Mirkin contrasted this approach with emerging “self-driving labs,” automated systems that use robotics and AI to propose, develop and test new materials iteratively. Those platforms typically work in a step-by-step manner, refining one experiment after another. But the megalibrary takes a massively parallel approach, generating and evaluating enormous numbers of candidates simultaneously.
“Compared to the megalibrary, which moves at a sprint, self-driving labs are basically crawling,” said Jarod Beights, a graduate student in the Mirkin Research Group and the study’s co-first author. “Those labs cannot compete with our speeds and cannot compete with the generation of data, which is absolutely essential for training AI algorithms.”
Designing materials with purpose
After demonstrating the platform’s ability to discover new materials, Mirkin wanted to use the megalibrary to design a material with a specific behavior. To meet this goal, Mirkin’s team focused on piezoelectric materials, which are used in a range of technologies, from ultrasound imaging and sensors to motion detectors and energy-harvesting devices. Using the platform, the researchers identified a previously unknown, chemically complex material that would have been extraordinarily difficult to find through conventional experimentation or the more iterative discovery approaches used by emerging self-driving labs.
But the bigger advance came next.
By analyzing how subtle changes in chemical composition affected performance, Mirkin’s team uncovered a useful relationship between material composition and operating temperature. Using that insight, the researchers engineered a piezoelectric material designed to maintain its function up to 80 degrees Celsius (176 degrees Fahrenheit). The ability to tune a material’s performance means scientists can begin tailoring materials for specific technologies and operating conditions, including temperature sensitive devices.
Fueling AI-driven discovery
Beyond materials discovery, the platform helps address a growing challenge in AI-driven science: the need for large high-quality datasets built from real-world experiments.
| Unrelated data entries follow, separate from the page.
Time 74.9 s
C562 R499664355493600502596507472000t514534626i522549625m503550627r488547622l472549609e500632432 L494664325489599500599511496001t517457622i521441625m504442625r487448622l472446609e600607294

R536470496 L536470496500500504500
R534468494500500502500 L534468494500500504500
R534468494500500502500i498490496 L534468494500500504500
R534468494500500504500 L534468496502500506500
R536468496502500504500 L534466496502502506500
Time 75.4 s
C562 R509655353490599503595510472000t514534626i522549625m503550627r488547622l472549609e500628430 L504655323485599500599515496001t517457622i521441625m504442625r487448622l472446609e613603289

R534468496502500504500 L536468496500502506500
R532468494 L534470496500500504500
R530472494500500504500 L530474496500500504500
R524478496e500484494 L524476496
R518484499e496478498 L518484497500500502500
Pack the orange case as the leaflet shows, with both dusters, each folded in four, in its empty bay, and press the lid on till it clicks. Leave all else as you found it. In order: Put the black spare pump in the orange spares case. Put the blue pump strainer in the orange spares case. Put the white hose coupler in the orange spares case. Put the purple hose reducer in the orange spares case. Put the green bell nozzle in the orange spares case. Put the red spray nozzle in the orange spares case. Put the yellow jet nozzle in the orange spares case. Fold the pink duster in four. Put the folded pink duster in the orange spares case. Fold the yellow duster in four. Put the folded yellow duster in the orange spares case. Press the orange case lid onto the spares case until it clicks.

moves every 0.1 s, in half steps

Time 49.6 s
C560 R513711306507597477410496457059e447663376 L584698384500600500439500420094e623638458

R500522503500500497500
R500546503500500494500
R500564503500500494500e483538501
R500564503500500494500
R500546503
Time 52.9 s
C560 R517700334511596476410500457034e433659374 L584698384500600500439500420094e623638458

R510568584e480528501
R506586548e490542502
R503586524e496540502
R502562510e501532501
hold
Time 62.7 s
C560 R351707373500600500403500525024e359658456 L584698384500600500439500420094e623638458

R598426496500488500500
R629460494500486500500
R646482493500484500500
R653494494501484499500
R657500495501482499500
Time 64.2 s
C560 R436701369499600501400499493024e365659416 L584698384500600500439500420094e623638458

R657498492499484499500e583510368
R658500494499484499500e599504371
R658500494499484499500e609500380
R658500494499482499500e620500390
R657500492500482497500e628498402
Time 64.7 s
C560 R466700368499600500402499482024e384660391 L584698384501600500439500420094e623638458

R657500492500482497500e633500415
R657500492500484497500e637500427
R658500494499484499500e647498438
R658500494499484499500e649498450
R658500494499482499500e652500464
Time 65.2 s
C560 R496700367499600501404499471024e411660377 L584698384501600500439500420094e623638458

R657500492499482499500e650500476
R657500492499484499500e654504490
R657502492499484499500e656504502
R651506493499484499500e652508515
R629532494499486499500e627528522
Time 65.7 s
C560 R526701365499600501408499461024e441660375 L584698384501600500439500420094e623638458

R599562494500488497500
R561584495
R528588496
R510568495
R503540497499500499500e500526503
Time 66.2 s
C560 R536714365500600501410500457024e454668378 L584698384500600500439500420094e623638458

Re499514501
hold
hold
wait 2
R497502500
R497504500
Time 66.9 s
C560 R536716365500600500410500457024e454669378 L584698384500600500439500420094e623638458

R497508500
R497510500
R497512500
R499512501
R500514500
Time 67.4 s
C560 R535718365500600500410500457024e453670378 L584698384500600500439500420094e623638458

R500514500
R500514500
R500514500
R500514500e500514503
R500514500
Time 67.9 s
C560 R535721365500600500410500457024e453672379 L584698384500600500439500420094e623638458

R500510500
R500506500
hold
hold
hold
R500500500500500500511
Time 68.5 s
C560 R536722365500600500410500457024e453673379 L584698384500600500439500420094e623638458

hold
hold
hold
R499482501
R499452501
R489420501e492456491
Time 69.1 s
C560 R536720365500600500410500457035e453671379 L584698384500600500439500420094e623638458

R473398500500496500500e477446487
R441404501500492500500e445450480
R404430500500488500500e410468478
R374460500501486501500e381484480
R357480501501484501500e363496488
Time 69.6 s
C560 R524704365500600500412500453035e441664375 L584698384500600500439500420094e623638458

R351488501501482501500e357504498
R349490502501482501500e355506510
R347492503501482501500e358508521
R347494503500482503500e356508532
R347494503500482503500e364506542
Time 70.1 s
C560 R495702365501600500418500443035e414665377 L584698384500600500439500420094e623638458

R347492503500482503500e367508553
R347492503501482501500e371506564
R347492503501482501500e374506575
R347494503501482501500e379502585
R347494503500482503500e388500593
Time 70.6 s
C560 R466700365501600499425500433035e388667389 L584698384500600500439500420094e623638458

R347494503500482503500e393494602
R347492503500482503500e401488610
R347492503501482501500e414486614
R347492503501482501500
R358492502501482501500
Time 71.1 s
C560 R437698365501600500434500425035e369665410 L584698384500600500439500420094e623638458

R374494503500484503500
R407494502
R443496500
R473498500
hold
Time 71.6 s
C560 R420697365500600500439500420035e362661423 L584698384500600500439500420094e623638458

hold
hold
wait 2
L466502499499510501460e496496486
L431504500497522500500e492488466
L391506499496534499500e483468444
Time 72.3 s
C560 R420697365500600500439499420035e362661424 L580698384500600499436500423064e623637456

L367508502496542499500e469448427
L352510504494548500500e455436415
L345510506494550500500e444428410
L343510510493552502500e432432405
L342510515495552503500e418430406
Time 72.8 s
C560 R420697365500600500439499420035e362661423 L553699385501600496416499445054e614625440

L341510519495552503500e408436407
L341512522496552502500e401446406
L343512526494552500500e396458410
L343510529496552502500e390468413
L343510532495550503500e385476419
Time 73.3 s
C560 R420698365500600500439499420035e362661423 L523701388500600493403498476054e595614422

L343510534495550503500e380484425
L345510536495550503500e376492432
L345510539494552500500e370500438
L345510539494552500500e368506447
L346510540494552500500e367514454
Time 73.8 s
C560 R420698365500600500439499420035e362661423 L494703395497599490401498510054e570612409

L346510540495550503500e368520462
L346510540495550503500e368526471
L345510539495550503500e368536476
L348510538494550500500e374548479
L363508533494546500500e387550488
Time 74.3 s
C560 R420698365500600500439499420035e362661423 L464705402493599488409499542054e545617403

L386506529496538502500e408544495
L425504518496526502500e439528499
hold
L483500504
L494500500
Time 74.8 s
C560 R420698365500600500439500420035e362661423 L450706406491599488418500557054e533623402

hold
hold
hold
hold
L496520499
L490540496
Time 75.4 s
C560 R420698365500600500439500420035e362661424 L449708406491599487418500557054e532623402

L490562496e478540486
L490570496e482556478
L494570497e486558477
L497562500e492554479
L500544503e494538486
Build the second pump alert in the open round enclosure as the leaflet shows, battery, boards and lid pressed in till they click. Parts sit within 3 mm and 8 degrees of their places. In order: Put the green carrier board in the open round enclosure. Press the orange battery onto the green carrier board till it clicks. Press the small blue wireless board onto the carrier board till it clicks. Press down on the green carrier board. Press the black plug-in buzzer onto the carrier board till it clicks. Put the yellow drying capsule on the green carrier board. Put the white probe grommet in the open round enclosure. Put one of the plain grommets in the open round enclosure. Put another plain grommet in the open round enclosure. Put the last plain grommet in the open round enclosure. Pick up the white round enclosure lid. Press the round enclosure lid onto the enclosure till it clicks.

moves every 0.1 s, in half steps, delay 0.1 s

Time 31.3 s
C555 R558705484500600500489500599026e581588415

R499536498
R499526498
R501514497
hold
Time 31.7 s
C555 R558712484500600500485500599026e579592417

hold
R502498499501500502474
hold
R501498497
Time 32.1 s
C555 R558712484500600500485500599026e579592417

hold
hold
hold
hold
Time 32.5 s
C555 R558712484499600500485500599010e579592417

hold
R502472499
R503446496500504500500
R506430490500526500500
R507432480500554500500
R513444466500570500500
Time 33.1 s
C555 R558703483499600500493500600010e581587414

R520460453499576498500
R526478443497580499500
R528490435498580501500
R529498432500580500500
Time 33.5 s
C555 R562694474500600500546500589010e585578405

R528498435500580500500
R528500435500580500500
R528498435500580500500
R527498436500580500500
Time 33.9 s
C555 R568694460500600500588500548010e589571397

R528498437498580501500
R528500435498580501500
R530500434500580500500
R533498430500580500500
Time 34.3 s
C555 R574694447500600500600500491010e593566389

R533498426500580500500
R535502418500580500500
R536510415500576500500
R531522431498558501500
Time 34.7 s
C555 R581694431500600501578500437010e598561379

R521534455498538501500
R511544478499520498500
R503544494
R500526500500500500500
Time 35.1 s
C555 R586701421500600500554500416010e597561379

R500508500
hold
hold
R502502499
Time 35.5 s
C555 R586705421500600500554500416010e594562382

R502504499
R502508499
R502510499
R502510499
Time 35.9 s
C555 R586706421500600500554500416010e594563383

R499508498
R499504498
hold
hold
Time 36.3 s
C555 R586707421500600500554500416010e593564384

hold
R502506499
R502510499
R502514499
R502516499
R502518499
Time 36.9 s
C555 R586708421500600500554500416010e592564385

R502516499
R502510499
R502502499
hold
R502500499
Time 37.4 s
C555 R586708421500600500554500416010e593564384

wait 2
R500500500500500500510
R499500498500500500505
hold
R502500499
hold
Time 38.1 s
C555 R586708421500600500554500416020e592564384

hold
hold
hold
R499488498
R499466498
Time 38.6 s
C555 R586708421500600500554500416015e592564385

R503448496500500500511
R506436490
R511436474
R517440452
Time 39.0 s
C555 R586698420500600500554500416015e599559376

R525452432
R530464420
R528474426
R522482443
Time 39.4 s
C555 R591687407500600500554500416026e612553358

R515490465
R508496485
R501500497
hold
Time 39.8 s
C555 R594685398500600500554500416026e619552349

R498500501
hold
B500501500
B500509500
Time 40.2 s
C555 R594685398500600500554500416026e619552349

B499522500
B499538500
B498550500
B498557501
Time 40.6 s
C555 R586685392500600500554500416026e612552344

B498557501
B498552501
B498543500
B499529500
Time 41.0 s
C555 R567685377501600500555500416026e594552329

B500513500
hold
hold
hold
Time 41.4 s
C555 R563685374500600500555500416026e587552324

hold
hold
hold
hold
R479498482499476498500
AI systems are only as powerful as the datasets used to train them. While scientists increasingly can automate materials synthesis, rapidly collecting meaningful information about how those materials behave has remained a major bottleneck. The megalibrary could help overcome that challenge.
By rapidly generating and screening vast numbers of materials, the platform can produce massive datasets linking chemistry to performance. Machine-learning algorithms need this type of structured information to identify hidden patterns, predict promising candidates and accelerate the future of discovery.
“We’ve developed a screening capability that allows researchers to look at literally a million different materials, generating a million data points,” said the study’s co-first author Jun Li, a former Northwestern postdoctoral fellow who is now an assistant professor of mechanical engineering at the University of Colorado Boulder. “We can use that data to train algorithms.”
Mirkin envisions extending the megalibrary approach across many types of materials and properties, helping build the data infrastructure for the next era of AI-assisted materials design.
“We’ve found materials for piezoelectrics, catalysis and photocatalysis, and we’re going to continue discovering materials across the board,” Mirkin said. “We’re going to repeat this process to find materials for batteries, for fusion, for optics. Our world depends on new materials, and we’ve only explored a tiny fraction of materials possibilities so far.”
Science Advances
High entropy 1D halide perovskite piezoelectrics discovered by megalibrary synthesis and rapid nonlinear optical screening
22-May-2026
Mirkin has financial interests in and affiliations with Mattiq, Inc. Northwestern University has financial interests (e.g., royalties) in Mattiq, Inc.